In March, President William Ruto issued a stern warning to loss-making parastatals, emphasising the need for stringent financial management and threatening to shut down those that fail to turn around their fortunes.

This warning comes as part of a broader effort to reform the management of state corporations, focusing on reducing wastage, enhancing efficiency, and ensuring a more sustainable use of public resources.

At the heart of President Ruto's warning is the recognition that many parastatals have become a drain on the Exchequer, with some making losses for years without any clear plans for improvement.

The president made it clear that the government will engage in an elaborate consolidation process aimed at stopping duplicity of functions and eliminating excess capacity.

This process is expected to result in significant job losses, with CEOs, board chairpersons and members, as well as excess staff in the targeted agencies, being the first to be affected.

READ: 4 best-performing parastals in Kenya

The scope of the reforms is substantial, with up to 140 parastatals facing the prospect of being merged or wound up.

In addition to the threat of closure, President Ruto has also directed parastatal chief executives to reduce their recurrent budgets by 30% and ordered commercial corporations to remit 80% of their profits after tax to the National Treasury.

Regulatory institutions were instructed to remit 90% of their surplus funds to the Treasury.

This is aimed at reining in wasteful expenditure and ensuring that state corporations contribute meaningfully to the national coffers.

The president's warning was not limited to loss-making parastatals alone. He has also cautioned profitable corporations against wasteful expenditure, including financing largesse in their parent ministries and unnecessary procurement.

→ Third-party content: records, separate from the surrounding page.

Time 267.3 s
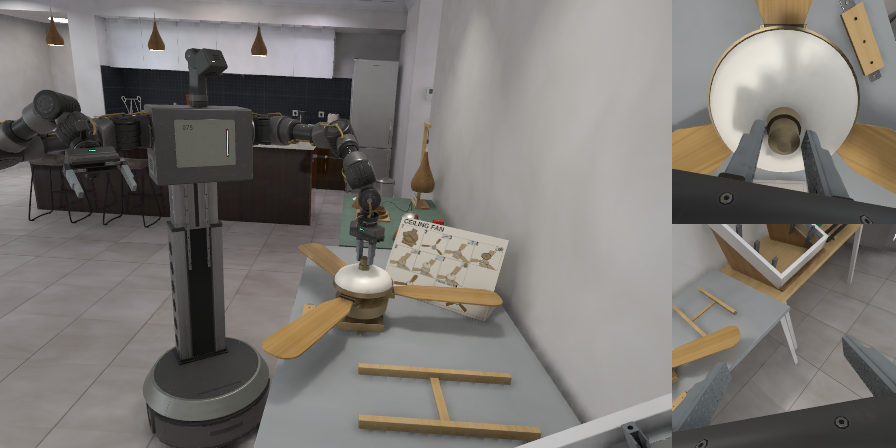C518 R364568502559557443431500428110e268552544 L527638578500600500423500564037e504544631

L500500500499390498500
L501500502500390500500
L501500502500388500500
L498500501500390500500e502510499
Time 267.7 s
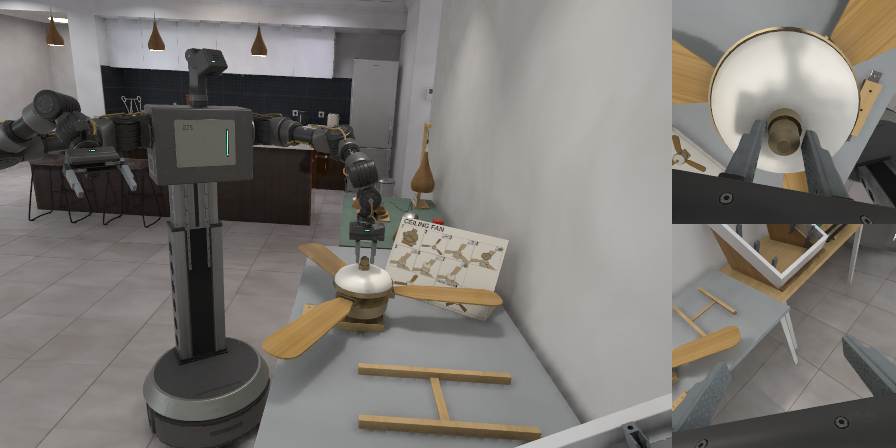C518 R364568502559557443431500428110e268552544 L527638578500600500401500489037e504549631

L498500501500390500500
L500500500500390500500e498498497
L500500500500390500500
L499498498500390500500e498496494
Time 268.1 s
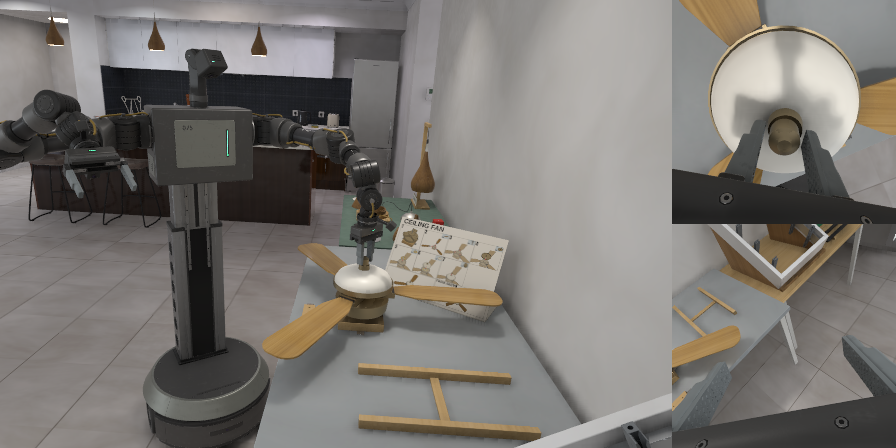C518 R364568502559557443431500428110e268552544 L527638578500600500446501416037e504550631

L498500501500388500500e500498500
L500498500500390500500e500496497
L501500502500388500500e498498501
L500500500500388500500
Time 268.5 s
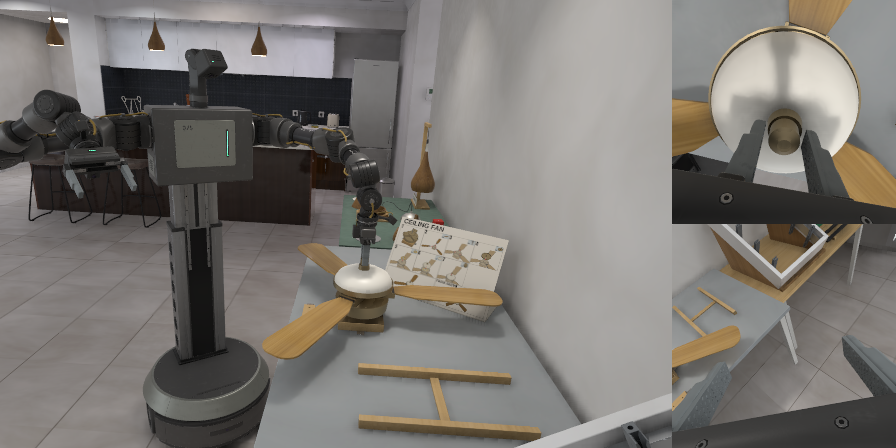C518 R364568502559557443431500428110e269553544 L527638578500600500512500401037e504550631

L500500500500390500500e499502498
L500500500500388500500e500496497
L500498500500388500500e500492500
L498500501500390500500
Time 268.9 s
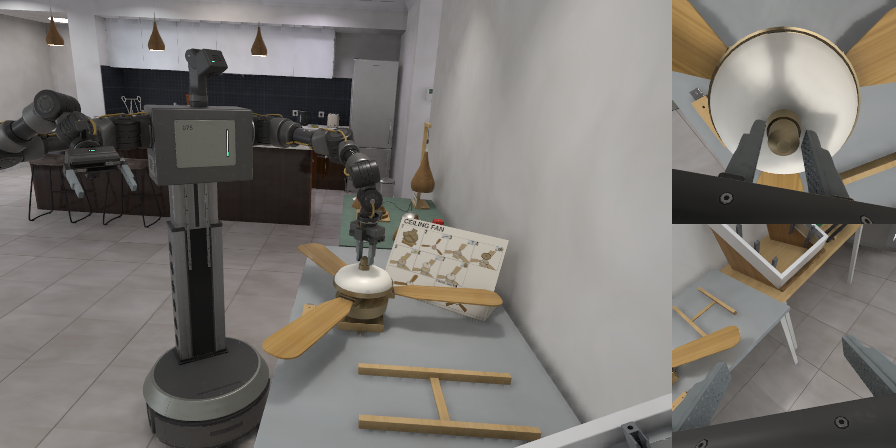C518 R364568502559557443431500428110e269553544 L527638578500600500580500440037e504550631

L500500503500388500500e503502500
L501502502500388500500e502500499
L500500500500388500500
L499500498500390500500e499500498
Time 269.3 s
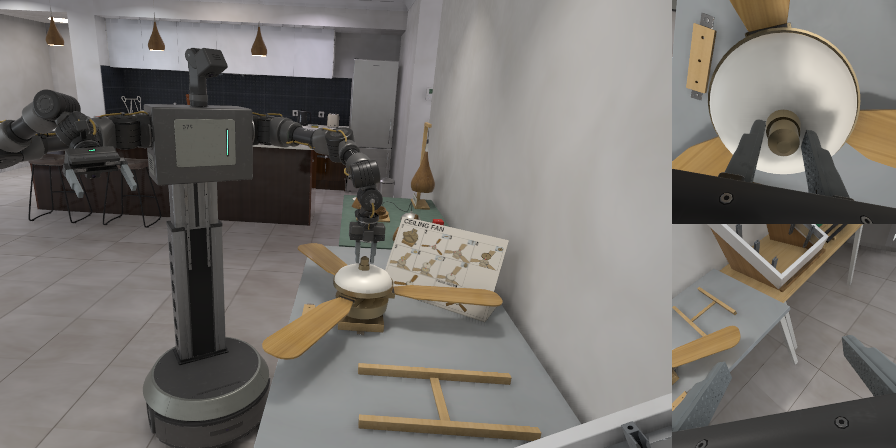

This comprehensive approach to reforming state corporations reflects the government's determination to live within its means, reduce its debt burden, and ensure that public resources are utilised in a more efficient and effective manner.

As Kenya embarks on this radical overhaul of its state-owned enterprises, the stakes are high, and the outcomes will be closely watched.

The success of these reforms will depend on the government's ability to implement them effectively, minimise job losses, and ensure that the resulting entities are more efficient, accountable, and aligned with national objectives.